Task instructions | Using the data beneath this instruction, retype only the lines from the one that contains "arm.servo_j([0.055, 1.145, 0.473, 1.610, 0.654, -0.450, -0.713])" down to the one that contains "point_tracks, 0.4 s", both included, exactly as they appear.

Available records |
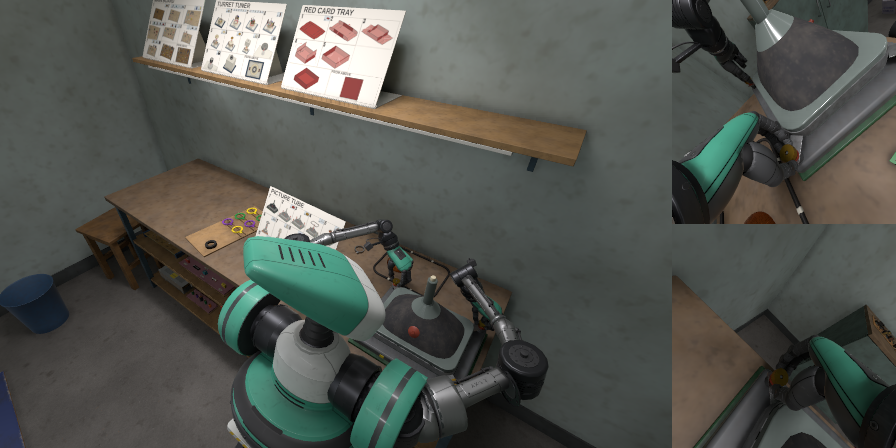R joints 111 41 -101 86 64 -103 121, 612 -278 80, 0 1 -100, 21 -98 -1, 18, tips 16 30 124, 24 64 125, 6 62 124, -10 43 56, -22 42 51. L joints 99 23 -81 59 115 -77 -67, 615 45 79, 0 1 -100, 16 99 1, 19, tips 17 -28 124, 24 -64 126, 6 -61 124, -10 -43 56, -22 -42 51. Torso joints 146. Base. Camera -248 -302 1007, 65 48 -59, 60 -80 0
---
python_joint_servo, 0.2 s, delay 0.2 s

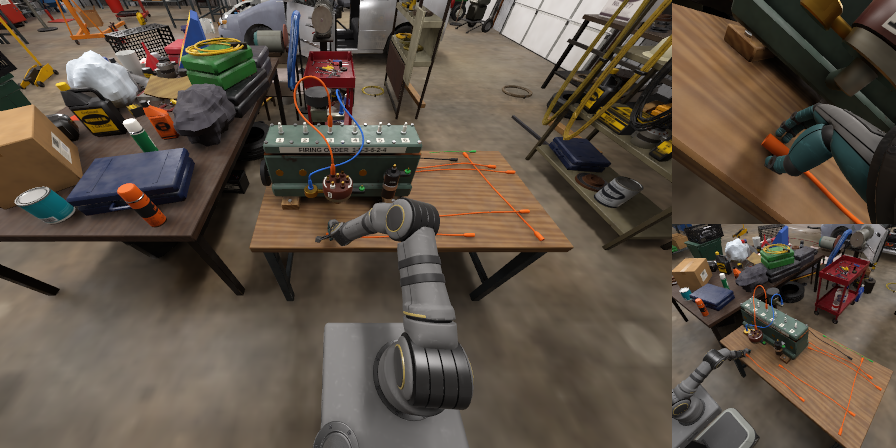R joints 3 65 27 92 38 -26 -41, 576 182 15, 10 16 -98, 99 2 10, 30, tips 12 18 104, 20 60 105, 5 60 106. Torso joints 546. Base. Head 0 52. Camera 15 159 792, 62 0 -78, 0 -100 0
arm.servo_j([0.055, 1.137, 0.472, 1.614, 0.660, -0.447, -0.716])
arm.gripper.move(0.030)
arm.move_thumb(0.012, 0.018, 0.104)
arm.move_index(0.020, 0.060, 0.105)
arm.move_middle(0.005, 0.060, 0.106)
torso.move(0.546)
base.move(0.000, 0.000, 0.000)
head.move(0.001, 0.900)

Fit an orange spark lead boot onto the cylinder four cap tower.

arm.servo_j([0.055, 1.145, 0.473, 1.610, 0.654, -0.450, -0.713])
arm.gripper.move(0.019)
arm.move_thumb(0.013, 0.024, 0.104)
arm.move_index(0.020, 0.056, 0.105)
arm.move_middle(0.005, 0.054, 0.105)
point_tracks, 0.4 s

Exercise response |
arm.servo_j([0.055, 1.145, 0.473, 1.610, 0.654, -0.450, -0.713])
arm.gripper.move(0.019)
arm.move_thumb(0.013, 0.024, 0.104)
arm.move_index(0.020, 0.056, 0.105)
arm.move_middle(0.005, 0.054, 0.105)
point_tracks, 0.4 s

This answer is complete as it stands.